L3 and L4 levels are still limited by current models and surrounding logic [00:22:22].
Practical Example: SEO Agent
An SEO agent automates the entire SEO process, from keyword research to content analysis and creation [00:23:04]. It decides when to use tools and has an embedded evaluator [00:23:12]. This workflow lies between L1 and L2 agentic workflows [00:23:37].
Workflow Steps:
- SEO Analyst & Researcher:
- Takes a keyword (e.g., “Chain of Thought prompting”) and parameters (writing style, audience) [00:24:43].

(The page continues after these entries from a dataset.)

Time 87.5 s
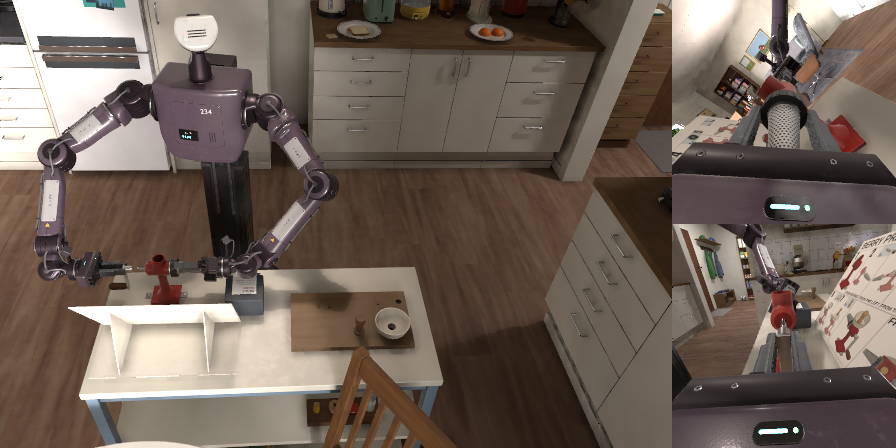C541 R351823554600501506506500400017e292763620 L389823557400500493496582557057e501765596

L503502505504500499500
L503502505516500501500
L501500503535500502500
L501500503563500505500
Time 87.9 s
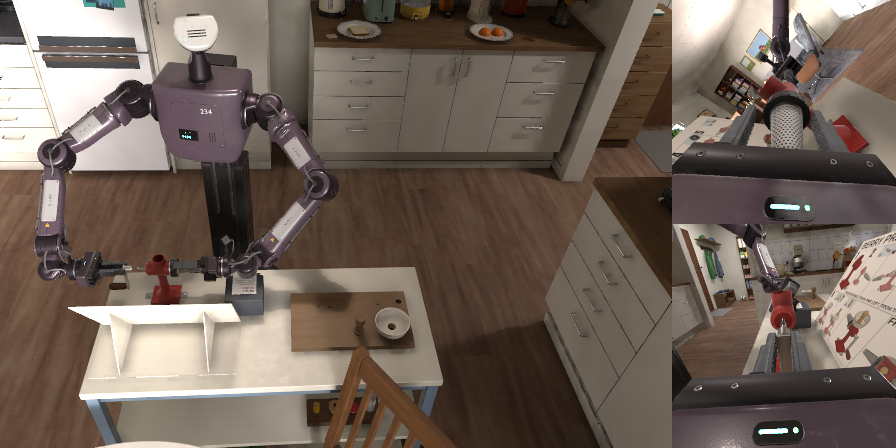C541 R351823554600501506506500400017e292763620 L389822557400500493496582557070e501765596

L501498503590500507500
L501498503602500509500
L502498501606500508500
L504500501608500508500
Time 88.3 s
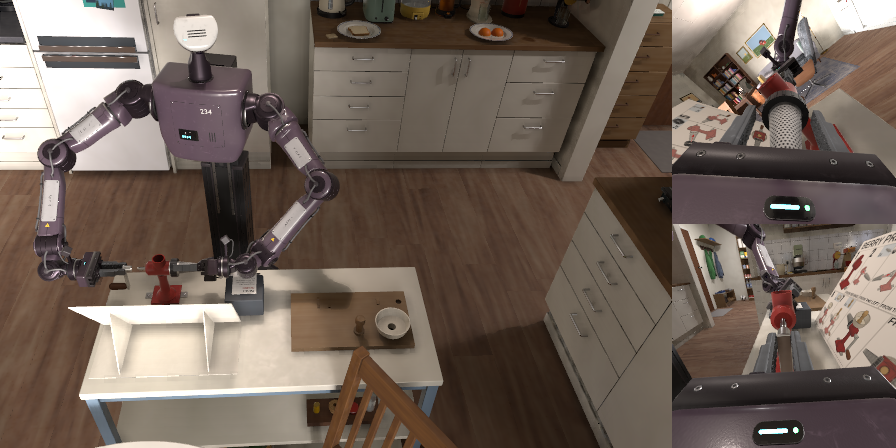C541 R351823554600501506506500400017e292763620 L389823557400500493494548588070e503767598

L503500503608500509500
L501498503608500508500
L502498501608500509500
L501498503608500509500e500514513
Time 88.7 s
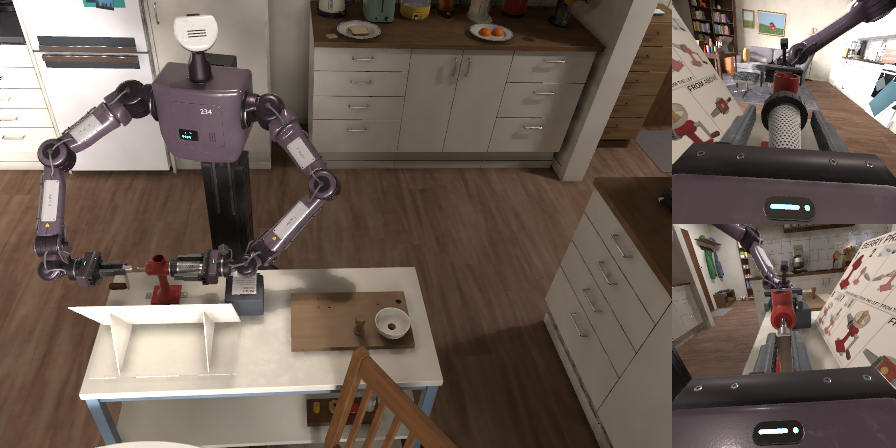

- Calls Google search to analyze top-performing articles for the keyword [00:23:45].
- Identifies strong components to amplify in the new article and missing segments/areas for improvement [00:23:52].
- The researcher utilizes missing opportunities to perform further searches and gather more data, aiming for a superior article [00:25:38].
- Writer:
- Receives all research and planning information as context [00:24:13].
- Creates a comprehensive first draft, using context from analyzed articles [00:26:02].
- Can connect to a RAG system to look into a database of articles and learnings [00:26:27].
- Editor:
- An LLM-based judge that evaluates the first draft against predefined rules [00:24:19].
- Provides feedback to the writer [00:26:36].
- The feedback is passed back to the writer via a memory component (chat history) [00:24:31].
- This feedback loop continues until specific criteria are met (e.g., editor deems the post “excellent,” or a set number of loops are completed) [00:24:33].
- Final Article: The process yields a useful, contextually rich article, not a generic, unhelpful piece [00:24:49].
This workflow saves significant time by providing a strong foundation for content creation [00:27:47]. Products like Vellum Workflows are designed to bridge product and engineering teams, speeding up AI development while adhering to a test-driven approach [00:27:50]. The Vellum workflow SDK offers building blocks, customizability, and self-documenting syntax, keeping UI and code in sync for alignment across teams [00:28:04].